The video is that of ordinary people — at least those in Punjab — and was not officially ordered. But what of governments? Do national leaders acknowledge that scientific merit must be disentangled from matters of faith? And how has the military establishment seen things? These questions are important not just because of some particular individual but because government, industry and academia function properly only if there are layered meritocracies built upon recognition of individual ability and competence. Salam’s case is a litmus test.

The world rightly ignores complaints of Islamophobia from a country that mistreats its religious minorities.

Gen Ayub Khan could not have cared less about Salam being an Ahmadi and appointed him as scientific adviser; Zulfikar Ali Bhutto thought similarly even as he surrendered his principles for political gain in 1974; Ziaul Haq was ideologically charged and very wary of Ahmadis but was also politically savvy and so awarded Salam the Nishan-i-Imtiaz in 1980.


Then things started changing. Benazir Bhutto stayed totally clear of Salam and so did Mian Nawaz Sharif. During his first tenure as prime minister, while speaking at Government College Lahore in 1992, Nawaz Sharif read out a long list of distinguished alumni and faculty but conspicuously omitted Salam’s name.

Quite miraculously, Nawaz Sharif eventually recognised Salam’s importance as a scientist. While touring CERN (European Nuclear Research Centre) in 2016 to cement the Pak-CERN collaboration, one hears he was much impressed to learn that major parts of CERN’s research — including the successful search for the Higgs boson — revolved around certain discoveries of Abdus Salam and Steven Weinberg.
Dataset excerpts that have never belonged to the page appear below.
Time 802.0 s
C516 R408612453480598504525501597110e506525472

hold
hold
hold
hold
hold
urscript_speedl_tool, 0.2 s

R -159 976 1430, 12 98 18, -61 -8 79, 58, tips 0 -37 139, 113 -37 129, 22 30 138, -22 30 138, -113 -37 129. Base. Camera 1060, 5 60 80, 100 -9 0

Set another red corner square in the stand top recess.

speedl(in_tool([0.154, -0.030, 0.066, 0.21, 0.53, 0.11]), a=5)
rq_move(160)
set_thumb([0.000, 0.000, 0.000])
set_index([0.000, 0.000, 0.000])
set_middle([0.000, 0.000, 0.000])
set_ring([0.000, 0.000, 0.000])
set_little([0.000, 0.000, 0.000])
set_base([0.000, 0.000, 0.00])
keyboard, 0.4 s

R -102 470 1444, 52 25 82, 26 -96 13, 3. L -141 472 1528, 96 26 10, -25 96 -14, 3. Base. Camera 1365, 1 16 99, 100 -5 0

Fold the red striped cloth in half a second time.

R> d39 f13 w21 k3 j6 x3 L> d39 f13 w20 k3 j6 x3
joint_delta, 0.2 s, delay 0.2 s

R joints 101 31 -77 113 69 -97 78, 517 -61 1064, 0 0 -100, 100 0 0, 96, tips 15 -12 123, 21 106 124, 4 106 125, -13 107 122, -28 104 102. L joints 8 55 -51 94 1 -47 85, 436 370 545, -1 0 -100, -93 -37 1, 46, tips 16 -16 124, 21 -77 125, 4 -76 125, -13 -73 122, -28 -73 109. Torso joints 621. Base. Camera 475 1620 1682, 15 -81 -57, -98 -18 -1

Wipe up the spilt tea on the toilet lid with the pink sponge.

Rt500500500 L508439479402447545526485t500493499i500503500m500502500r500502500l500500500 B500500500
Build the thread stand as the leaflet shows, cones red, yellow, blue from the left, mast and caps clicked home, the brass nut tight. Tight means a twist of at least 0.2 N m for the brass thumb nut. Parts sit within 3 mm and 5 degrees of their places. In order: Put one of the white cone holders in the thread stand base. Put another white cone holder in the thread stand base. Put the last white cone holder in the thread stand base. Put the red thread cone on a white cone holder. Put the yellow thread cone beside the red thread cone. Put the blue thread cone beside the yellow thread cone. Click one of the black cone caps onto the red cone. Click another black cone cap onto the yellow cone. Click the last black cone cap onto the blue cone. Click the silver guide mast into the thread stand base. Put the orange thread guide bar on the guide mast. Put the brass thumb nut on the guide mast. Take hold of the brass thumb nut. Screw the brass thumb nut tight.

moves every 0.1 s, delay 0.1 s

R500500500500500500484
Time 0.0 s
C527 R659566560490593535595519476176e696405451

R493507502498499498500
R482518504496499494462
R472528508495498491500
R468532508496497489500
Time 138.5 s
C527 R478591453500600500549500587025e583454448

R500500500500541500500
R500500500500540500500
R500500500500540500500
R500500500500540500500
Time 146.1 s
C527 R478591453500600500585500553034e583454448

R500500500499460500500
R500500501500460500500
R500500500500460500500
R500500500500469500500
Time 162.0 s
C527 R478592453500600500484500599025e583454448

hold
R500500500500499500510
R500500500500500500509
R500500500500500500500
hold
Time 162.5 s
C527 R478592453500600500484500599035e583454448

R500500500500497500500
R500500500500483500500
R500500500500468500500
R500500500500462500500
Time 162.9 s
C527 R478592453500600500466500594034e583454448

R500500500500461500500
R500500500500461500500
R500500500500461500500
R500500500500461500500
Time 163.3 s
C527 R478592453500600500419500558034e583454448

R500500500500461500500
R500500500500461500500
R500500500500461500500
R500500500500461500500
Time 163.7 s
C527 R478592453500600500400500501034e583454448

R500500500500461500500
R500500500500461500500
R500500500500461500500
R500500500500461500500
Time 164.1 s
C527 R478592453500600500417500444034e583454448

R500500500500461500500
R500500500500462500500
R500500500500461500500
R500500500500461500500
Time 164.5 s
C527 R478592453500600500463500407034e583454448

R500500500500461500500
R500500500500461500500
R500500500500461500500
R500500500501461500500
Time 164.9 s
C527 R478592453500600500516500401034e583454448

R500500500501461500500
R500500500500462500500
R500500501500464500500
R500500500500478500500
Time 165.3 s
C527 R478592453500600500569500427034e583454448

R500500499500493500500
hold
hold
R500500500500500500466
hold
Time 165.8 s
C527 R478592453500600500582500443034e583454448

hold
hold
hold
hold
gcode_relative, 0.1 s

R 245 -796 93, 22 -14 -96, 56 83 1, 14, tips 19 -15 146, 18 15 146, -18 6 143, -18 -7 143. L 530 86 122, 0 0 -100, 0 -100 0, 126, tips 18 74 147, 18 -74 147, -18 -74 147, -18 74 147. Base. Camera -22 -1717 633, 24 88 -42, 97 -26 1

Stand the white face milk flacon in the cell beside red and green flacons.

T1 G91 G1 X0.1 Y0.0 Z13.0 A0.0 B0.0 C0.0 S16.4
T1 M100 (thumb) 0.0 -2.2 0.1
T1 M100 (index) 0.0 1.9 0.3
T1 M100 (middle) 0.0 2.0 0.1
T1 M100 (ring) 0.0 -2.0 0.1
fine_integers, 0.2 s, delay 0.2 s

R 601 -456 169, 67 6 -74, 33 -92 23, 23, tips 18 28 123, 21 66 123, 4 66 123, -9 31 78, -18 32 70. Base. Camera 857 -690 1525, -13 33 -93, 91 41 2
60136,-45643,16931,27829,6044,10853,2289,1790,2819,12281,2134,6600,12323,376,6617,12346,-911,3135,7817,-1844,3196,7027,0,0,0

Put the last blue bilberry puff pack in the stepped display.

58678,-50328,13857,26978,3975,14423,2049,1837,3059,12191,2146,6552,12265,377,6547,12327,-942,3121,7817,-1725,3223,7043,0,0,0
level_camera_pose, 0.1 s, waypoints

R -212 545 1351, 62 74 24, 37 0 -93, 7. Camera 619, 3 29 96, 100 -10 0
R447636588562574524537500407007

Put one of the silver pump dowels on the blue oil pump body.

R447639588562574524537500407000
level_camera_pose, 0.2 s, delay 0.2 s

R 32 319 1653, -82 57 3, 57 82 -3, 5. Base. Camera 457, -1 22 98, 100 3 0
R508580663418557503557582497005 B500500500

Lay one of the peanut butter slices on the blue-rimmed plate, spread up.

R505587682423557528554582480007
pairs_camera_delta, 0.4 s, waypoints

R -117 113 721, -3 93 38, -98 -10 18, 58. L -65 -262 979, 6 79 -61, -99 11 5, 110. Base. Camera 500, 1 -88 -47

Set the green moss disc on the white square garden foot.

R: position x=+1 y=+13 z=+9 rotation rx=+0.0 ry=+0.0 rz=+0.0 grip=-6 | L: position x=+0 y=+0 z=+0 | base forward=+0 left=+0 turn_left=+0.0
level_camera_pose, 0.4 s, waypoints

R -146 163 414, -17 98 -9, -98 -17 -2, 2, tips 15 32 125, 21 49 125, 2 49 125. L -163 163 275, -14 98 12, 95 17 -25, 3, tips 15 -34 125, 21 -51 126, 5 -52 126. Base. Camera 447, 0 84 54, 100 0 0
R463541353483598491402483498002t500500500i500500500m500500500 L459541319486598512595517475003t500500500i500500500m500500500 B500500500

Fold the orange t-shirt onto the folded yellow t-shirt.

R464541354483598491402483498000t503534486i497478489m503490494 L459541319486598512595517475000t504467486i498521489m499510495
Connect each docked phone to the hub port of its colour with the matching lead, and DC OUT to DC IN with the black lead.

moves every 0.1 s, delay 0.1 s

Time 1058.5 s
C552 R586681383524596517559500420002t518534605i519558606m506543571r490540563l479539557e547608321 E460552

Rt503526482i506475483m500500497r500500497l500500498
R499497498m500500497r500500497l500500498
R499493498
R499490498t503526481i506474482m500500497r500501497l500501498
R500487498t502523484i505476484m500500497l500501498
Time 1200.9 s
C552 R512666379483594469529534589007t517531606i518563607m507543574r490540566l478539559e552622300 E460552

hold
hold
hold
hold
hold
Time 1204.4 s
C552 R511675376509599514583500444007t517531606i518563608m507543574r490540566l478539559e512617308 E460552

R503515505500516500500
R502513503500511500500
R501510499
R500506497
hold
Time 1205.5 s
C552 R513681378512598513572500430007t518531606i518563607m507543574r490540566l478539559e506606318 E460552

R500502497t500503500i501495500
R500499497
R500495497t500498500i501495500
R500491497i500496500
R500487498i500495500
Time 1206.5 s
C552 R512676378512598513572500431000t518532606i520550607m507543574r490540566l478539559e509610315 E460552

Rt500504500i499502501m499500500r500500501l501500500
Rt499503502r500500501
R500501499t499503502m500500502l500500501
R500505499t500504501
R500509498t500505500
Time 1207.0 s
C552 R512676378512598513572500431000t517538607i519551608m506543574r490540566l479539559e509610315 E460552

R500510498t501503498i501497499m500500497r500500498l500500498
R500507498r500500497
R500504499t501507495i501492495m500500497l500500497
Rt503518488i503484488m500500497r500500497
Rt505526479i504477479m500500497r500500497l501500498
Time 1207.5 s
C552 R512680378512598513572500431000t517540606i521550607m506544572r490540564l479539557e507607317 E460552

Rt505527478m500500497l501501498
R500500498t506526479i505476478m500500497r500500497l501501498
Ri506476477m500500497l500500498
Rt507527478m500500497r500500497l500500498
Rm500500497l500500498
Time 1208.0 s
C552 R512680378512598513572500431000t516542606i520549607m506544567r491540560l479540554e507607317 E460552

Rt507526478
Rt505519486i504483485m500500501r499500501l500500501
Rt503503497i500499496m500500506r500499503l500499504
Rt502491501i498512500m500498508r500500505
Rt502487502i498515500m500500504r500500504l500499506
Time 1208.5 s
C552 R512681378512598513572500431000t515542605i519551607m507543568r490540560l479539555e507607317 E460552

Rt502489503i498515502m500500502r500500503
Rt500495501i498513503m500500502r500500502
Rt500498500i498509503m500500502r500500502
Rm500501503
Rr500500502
He was also taken for a drive on Rue de Salam, a road in Geneva named after Salam.

It was but natural that someone should then have asked Pakistan’s prime minister a basic question: why did Salam’s home country have no significant institution named after him? The natural candidate was the National Centre for Physics located on the campus of Quaid-i-Azam University, a public university. NCP was conceived in the 1980s jointly by Salam and his former PhD student Riazuddin (1930-2013), a respected theoretical physicist who also became NCP’s founding director. Though hopelessly underfunded, it started off in 1999 on borrowed premises on the QAU campus.

NCP’s original goal was to become a mini ICTP (International Centre for Theoretical Physics). Founded by Salam in the Italian city of Trieste, the ICTP (now renamed Abdus Salam-ICTP) has hosted thousands of researchers from around the world to work in a cordial and intellectually vibrant atmosphere on cutting-edge scientific problems. It is an established model for international cooperation and the openness of scientific inquiry.

Days after Salam’s 20th death anniversary, the then prime minister Nawaz Sharif moved to change NCP’s name. He failed. To remind readers of how that happened, I will repeat some details from my Dawn article of 2018.

On Dec 29, 2016, the president of Pakistan, on the summary advice of the prime minister of Pakistan, put his signature upon a document titled, Proposal to Rename NCP at QAU as Professor Abdus Salam Centre for Physics. Earlier, the summary had been vetted on Dec 26, 2016, by the minister of state for education and professional training. It was then sent to QAU for necessary action as per proper procedure.

The official order for renaming NCP — duly signed by the Pakistani state’s highest executives, both the president and the prime minister — was received at QAU and conveyed onward to NCP. It was ignored. For a modern state to have subordinate officials deliberately and openly defying lawful authority is rare but this is precisely what happened. Direct orders from the sitting prime minister and president went into the wastebasket and NCP’s name remained unchanged. Religious prejudice was just too deep.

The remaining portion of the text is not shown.